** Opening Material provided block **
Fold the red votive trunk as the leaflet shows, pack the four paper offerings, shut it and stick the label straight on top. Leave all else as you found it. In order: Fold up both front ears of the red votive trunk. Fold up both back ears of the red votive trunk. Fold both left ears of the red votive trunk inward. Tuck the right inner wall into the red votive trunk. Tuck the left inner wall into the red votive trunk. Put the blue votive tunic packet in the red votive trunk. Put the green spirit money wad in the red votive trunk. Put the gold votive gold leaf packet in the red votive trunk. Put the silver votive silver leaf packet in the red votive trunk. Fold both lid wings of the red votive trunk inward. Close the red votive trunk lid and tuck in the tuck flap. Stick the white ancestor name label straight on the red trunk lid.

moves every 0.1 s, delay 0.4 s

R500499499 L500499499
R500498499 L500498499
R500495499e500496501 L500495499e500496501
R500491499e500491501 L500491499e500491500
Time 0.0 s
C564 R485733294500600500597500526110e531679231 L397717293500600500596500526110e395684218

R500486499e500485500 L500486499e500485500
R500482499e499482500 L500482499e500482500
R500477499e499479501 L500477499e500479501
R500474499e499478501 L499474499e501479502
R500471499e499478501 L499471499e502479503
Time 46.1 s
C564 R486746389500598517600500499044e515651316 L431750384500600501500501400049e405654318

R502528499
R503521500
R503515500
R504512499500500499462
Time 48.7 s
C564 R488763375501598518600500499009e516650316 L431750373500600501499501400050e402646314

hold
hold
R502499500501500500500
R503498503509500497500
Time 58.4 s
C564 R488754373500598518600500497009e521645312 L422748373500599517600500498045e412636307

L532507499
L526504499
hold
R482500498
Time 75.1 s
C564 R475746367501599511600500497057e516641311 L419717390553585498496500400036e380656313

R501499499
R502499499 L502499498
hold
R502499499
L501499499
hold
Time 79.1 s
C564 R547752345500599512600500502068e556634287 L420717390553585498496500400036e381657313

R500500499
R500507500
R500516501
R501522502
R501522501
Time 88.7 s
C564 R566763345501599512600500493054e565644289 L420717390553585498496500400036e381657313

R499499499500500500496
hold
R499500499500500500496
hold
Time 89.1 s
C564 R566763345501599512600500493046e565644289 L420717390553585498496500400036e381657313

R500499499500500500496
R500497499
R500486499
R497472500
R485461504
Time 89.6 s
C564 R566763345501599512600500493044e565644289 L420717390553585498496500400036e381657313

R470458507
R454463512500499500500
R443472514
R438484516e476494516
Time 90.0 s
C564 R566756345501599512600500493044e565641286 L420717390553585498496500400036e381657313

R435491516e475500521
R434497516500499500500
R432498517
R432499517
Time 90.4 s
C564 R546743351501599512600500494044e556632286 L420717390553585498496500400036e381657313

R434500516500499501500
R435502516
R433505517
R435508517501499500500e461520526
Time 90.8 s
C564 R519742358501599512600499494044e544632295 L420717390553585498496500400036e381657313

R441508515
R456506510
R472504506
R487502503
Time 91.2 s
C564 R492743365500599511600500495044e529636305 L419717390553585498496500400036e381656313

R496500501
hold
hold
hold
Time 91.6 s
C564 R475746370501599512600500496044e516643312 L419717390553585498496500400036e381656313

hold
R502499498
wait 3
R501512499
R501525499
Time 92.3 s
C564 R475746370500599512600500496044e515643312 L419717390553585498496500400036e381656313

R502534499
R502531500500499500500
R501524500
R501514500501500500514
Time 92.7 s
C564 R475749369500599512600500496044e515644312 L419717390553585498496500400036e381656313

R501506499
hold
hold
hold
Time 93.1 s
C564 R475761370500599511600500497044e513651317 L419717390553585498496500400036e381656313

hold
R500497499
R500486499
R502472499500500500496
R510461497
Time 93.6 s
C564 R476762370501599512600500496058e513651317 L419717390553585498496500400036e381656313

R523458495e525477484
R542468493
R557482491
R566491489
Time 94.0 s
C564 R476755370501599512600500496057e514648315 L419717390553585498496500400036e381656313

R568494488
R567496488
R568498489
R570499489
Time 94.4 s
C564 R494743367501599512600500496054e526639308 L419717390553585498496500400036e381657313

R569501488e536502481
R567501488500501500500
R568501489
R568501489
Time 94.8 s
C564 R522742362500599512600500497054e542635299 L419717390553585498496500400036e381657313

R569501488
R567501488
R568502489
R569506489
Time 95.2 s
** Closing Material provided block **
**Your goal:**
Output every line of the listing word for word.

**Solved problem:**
Fold the red votive trunk as the leaflet shows, pack the four paper offerings, shut it and stick the label straight on top. Leave all else as you found it. In order: Fold up both front ears of the red votive trunk. Fold up both back ears of the red votive trunk. Fold both left ears of the red votive trunk inward. Tuck the right inner wall into the red votive trunk. Tuck the left inner wall into the red votive trunk. Put the blue votive tunic packet in the red votive trunk. Put the green spirit money wad in the red votive trunk. Put the gold votive gold leaf packet in the red votive trunk. Put the silver votive silver leaf packet in the red votive trunk. Fold both lid wings of the red votive trunk inward. Close the red votive trunk lid and tuck in the tuck flap. Stick the white ancestor name label straight on the red trunk lid.

moves every 0.1 s, delay 0.4 s

R500499499 L500499499
R500498499 L500498499
R500495499e500496501 L500495499e500496501
R500491499e500491501 L500491499e500491500
Time 0.0 s
C564 R485733294500600500597500526110e531679231 L397717293500600500596500526110e395684218

R500486499e500485500 L500486499e500485500
R500482499e499482500 L500482499e500482500
R500477499e499479501 L500477499e500479501
R500474499e499478501 L499474499e501479502
R500471499e499478501 L499471499e502479503
Time 46.1 s
C564 R486746389500598517600500499044e515651316 L431750384500600501500501400049e405654318

R502528499
R503521500
R503515500
R504512499500500499462
Time 48.7 s
C564 R488763375501598518600500499009e516650316 L431750373500600501499501400050e402646314

hold
hold
R502499500501500500500
R503498503509500497500
Time 58.4 s
C564 R488754373500598518600500497009e521645312 L422748373500599517600500498045e412636307

L532507499
L526504499
hold
R482500498
Time 75.1 s
C564 R475746367501599511600500497057e516641311 L419717390553585498496500400036e380656313

R501499499
R502499499 L502499498
hold
R502499499
L501499499
hold
Time 79.1 s
C564 R547752345500599512600500502068e556634287 L420717390553585498496500400036e381657313

R500500499
R500507500
R500516501
R501522502
R501522501
Time 88.7 s
C564 R566763345501599512600500493054e565644289 L420717390553585498496500400036e381657313

R499499499500500500496
hold
R499500499500500500496
hold
Time 89.1 s
C564 R566763345501599512600500493046e565644289 L420717390553585498496500400036e381657313

R500499499500500500496
R500497499
R500486499
R497472500
R485461504
Time 89.6 s
C564 R566763345501599512600500493044e565644289 L420717390553585498496500400036e381657313

R470458507
R454463512500499500500
R443472514
R438484516e476494516
Time 90.0 s
C564 R566756345501599512600500493044e565641286 L420717390553585498496500400036e381657313

R435491516e475500521
R434497516500499500500
R432498517
R432499517
Time 90.4 s
C564 R546743351501599512600500494044e556632286 L420717390553585498496500400036e381657313

R434500516500499501500
R435502516
R433505517
R435508517501499500500e461520526
Time 90.8 s
C564 R519742358501599512600499494044e544632295 L420717390553585498496500400036e381657313

R441508515
R456506510
R472504506
R487502503
Time 91.2 s
C564 R492743365500599511600500495044e529636305 L419717390553585498496500400036e381656313

R496500501
hold
hold
hold
Time 91.6 s
C564 R475746370501599512600500496044e516643312 L419717390553585498496500400036e381656313

hold
R502499498
wait 3
R501512499
R501525499
Time 92.3 s
C564 R475746370500599512600500496044e515643312 L419717390553585498496500400036e381656313

R502534499
R502531500500499500500
R501524500
R501514500501500500514
Time 92.7 s
C564 R475749369500599512600500496044e515644312 L419717390553585498496500400036e381656313

R501506499
hold
hold
hold
Time 93.1 s
C564 R475761370500599511600500497044e513651317 L419717390553585498496500400036e381656313

hold
R500497499
R500486499
R502472499500500500496
R510461497
Time 93.6 s
C564 R476762370501599512600500496058e513651317 L419717390553585498496500400036e381656313

R523458495e525477484
R542468493
R557482491
R566491489
Time 94.0 s
C564 R476755370501599512600500496057e514648315 L419717390553585498496500400036e381656313

R568494488
R567496488
R568498489
R570499489
Time 94.4 s
C564 R494743367501599512600500496054e526639308 L419717390553585498496500400036e381657313

R569501488e536502481
R567501488500501500500
R568501489
R568501489
Time 94.8 s
C564 R522742362500599512600500497054e542635299 L419717390553585498496500400036e381657313

R569501488
R567501488
R568502489
R569506489
Time 95.2 s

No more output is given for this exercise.